Por Sílvio Barsetti, O Estado de S. Paulo
As ''perdas internacionais'' e o embate permanente com as
organizações Globo talvez não estivessem no topo da lista de preocupações de
Leonel Brizola (1922-2004) ao longo de boa parte de sua vida pública. O
ex-governador do Rio Grande do Sul e do Rio de Janeiro - em dois mandatos -,
convivia diariamente com uma adversidade caseira, sobre a qual não exercia
nenhum controle. Chamava-se Neusinha Brizola, sua filha, famosa por escândalos,
quase todos relacionados ao consumo de drogas.
"Minha vontade é sentar o relho no teu lombo",
disse uma vez o então candidato à Presidência da República pelo PDT para a
filha. Isso porque Neusinha escondeu um tablete com um quilo de heroína debaixo
de um assento do carro utilizado pelo pai durante a campanha. Por vários dias,
Brizola circulou pelo Rio com a droga alojada no veículo.
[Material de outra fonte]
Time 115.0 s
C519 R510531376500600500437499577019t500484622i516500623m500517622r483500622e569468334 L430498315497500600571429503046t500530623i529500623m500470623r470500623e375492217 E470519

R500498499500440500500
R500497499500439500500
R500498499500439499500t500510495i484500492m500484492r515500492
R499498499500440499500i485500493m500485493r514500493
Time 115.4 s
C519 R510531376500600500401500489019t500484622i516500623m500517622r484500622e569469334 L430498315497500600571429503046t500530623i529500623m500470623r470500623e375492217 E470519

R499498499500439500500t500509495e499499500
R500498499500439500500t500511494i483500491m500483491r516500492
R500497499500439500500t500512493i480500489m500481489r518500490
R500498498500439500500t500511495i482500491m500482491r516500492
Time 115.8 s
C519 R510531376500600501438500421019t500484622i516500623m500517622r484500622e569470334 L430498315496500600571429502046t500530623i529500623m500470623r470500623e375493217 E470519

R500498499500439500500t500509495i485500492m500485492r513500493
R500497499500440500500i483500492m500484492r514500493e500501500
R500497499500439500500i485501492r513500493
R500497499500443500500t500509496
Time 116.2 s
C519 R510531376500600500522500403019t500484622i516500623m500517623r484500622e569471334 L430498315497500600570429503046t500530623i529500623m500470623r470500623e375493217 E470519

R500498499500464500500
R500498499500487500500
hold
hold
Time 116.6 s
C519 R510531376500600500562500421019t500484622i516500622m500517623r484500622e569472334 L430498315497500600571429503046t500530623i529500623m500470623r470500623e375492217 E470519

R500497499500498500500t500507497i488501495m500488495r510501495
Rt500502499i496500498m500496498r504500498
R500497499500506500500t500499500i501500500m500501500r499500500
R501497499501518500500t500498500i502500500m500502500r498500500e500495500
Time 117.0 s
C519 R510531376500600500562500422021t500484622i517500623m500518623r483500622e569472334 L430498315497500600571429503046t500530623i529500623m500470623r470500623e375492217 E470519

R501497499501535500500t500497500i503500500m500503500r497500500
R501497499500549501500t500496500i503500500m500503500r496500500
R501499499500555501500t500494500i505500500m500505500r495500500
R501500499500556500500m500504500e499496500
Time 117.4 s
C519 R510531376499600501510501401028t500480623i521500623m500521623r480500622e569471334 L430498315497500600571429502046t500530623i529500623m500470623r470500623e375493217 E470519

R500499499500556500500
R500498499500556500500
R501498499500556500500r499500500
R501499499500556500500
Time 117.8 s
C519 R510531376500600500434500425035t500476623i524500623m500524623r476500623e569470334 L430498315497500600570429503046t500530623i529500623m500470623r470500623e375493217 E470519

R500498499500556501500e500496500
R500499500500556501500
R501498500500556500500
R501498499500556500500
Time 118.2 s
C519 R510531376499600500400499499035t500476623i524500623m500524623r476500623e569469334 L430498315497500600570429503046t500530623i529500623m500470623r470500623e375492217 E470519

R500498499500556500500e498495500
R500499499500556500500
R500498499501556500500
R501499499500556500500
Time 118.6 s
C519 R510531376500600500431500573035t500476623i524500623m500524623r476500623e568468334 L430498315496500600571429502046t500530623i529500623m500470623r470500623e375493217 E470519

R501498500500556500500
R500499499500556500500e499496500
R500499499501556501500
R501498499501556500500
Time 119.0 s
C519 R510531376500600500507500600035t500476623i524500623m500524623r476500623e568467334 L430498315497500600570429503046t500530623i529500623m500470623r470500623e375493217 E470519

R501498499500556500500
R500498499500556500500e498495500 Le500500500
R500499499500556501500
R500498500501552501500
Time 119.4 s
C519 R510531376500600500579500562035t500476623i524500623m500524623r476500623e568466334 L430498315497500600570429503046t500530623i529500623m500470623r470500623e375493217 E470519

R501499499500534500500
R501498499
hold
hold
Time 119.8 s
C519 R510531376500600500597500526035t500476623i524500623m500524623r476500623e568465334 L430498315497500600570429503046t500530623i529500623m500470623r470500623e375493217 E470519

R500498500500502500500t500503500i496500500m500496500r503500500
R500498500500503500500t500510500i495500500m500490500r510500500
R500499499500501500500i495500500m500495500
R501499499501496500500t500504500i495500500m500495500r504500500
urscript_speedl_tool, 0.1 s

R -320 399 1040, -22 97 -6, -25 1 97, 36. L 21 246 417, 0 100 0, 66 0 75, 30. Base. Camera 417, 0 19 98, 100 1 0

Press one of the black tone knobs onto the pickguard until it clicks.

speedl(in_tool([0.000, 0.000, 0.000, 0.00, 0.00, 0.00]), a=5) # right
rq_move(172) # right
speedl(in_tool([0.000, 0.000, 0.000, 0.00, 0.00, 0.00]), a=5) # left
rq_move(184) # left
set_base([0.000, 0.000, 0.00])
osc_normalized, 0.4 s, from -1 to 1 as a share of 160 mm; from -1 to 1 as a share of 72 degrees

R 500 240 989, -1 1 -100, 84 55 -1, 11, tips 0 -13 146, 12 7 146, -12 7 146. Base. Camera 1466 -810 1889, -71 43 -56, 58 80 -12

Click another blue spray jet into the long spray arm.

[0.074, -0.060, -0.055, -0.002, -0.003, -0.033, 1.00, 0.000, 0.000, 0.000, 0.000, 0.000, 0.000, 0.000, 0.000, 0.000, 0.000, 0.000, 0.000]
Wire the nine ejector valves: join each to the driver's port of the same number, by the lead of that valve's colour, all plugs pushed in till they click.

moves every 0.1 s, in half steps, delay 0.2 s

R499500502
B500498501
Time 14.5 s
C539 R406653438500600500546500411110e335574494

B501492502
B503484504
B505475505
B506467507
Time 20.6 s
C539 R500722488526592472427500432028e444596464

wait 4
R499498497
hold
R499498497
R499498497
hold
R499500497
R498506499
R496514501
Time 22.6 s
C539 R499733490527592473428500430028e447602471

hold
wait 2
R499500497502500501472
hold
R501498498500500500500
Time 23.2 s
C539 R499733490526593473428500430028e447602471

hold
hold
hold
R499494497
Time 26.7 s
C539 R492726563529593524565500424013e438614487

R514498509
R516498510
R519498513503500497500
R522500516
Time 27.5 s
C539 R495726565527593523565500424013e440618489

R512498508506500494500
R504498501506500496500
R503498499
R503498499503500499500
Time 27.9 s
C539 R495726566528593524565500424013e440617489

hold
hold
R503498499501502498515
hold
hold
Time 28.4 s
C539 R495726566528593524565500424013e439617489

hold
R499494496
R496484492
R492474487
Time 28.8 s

Seu motorista se
surpreendeu ao descobri-la e, nervoso, fez o relato ao patrão.
Brizola se enfureceu e desferiu um ''não rotundo'' à
Neusinha. "Que porcaria é aquela que o chofer encontrou debaixo do meu
banco? Então você me faz andar pra cima e pra baixo, durante quase um mês, com
a bunda em cima de um quilo de droga?" O sermão continuou e, por fim, ele
expulsou a filha de casa. "Minha vontade é de te cagar a laço, tchê."
Neusinha foi morar em Amsterdã.
Essa história está relatada na biografia ''Neusinha Brizola
Sem Mintchura'' (Editora Interface Olympus), que vai ser lançada nesta
quinta-feira, 20, no Rio (Fnac, no Barra Shopping). Os autores, Fabio Fabricio
Fabretti e Lucas Nobre, gravaram mais de 20 horas de entrevista com a
personagem, que morreu em 2011, aos 56 anos, vítima de complicações provocadas
por uma hepatite. A narrativa, na primeira pessoa, reúne intimidades da família
Brizola e mergulha no submundo vivido por Neusinha, presa diversas vezes por
porte de drogas.
A dor de cabeça de Brizola com as estripulias da filha o
levou a demitir o secretário estadual de Transporte, José Colagrossi, em 1983,
por causa de uma festa gótica organizada por Neusinha, com direito a fantasia
de Cleópatra, num prédio que pertencia à secretaria. Brizola governava o Rio
pela primeira vez e ficou contrariado com a repercussão e os detalhes do
evento. Numa área pública, instrumentos de tortura eram oferecidos aos
convidados, todos com roupas pretas e servidos por garçons encapuzados à Ku Klux
Klan.
Ao saber da decisão do pai, Neusinha foi a seu gabinete
tentar interceder a favor de Colagrossi. "Pai, o que você está fazendo não
é certo." Ouviu nova reprimenda. "Certo foi o que você e ele não
fizeram. Isso é insustentável. Aquele prédio pertence ao Estado, não é uma casa
de festas."
A relação tempestuosa entre os dois durou décadas e criou
outras situações de embaraço para Brizola. O terceiro colocado na corrida
presidencial de 1989, com mais de 11 milhões de votos, chegou a dizer que sua
tolerância com Neusinha havia se esgotado para sempre. Anos mais tarde, já no
leito de um hospital, em 2004, o político e a cantora, autora do hit Mintchura,
ensaiaram uma aproximação. Ela se dizia arrependida por ter deixado o pai em
apuros um sem-número de vezes. Flexível, ele aceitou o seu beijo.